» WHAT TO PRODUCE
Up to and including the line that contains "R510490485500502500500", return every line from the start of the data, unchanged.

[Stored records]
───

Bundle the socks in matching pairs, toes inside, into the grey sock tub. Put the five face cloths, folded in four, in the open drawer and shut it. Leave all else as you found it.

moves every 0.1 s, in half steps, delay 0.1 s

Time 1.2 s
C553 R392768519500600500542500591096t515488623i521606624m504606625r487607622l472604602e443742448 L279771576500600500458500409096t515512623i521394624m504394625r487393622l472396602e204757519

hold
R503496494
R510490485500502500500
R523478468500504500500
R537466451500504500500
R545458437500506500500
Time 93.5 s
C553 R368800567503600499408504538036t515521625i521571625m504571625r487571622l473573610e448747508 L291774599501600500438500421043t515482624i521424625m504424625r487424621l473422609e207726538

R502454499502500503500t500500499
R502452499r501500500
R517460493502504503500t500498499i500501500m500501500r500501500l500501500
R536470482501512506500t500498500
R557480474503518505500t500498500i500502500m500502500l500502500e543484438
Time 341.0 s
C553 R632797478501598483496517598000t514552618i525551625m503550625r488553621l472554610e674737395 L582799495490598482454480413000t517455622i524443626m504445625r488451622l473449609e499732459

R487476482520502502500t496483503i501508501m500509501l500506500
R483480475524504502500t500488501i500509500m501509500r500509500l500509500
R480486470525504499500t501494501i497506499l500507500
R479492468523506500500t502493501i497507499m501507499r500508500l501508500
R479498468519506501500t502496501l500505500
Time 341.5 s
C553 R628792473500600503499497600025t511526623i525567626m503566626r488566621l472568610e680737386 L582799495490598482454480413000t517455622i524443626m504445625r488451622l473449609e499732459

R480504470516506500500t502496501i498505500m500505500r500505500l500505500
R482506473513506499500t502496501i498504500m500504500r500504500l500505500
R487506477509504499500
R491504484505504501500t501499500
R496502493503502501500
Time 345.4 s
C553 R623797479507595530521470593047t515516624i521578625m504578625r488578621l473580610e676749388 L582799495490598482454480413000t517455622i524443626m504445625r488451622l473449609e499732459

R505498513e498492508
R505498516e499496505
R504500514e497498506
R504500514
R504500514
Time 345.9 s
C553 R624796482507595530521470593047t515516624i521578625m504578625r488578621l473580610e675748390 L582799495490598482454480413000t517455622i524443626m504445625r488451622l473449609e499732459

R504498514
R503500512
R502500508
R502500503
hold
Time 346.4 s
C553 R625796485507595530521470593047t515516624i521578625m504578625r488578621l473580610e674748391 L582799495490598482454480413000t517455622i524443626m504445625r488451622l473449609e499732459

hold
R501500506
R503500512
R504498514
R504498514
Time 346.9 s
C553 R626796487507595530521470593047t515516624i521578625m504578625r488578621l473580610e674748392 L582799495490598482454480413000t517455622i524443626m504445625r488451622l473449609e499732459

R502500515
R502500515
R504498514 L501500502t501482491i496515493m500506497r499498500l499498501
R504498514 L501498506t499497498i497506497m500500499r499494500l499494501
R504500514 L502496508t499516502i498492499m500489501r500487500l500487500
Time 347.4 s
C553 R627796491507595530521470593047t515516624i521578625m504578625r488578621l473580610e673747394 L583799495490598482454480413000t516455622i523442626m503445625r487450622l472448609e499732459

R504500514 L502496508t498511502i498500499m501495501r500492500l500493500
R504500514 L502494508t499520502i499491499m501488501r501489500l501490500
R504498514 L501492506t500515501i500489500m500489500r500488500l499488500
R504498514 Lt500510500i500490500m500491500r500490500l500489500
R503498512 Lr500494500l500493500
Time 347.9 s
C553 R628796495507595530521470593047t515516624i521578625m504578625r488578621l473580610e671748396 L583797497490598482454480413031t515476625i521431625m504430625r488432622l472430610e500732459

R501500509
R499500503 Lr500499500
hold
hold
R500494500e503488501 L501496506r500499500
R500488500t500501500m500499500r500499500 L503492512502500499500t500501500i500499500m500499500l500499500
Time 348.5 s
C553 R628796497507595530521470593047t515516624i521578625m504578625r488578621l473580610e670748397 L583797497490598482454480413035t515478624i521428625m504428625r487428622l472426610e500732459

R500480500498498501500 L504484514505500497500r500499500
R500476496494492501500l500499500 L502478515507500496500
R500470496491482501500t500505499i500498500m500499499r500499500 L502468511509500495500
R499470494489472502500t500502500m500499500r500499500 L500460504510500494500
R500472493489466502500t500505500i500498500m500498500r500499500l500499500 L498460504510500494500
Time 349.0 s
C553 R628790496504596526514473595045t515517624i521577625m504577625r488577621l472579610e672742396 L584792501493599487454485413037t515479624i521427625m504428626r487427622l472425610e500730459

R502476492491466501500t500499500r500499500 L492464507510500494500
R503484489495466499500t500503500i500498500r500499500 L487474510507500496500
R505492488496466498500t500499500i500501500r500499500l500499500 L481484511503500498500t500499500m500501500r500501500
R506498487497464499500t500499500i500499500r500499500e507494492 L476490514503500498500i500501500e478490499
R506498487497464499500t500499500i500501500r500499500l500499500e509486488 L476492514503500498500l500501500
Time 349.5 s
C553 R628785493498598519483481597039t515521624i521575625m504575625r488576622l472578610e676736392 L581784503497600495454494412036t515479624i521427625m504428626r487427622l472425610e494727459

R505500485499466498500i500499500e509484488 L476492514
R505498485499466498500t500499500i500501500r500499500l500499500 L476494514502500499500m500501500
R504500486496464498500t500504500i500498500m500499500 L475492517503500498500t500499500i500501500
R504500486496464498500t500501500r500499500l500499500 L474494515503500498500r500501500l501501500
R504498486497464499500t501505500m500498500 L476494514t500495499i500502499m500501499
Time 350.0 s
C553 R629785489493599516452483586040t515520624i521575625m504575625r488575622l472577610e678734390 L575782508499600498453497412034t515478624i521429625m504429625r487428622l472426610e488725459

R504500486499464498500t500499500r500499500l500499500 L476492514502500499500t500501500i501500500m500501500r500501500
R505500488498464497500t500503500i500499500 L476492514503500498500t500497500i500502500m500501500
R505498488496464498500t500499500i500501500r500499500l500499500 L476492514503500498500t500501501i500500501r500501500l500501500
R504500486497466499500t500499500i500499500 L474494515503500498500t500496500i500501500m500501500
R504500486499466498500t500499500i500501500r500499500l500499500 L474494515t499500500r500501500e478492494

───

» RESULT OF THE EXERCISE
Bundle the socks in matching pairs, toes inside, into the grey sock tub. Put the five face cloths, folded in four, in the open drawer and shut it. Leave all else as you found it.

moves every 0.1 s, in half steps, delay 0.1 s

Time 1.2 s
C553 R392768519500600500542500591096t515488623i521606624m504606625r487607622l472604602e443742448 L279771576500600500458500409096t515512623i521394624m504394625r487393622l472396602e204757519

hold
R503496494
R510490485500502500500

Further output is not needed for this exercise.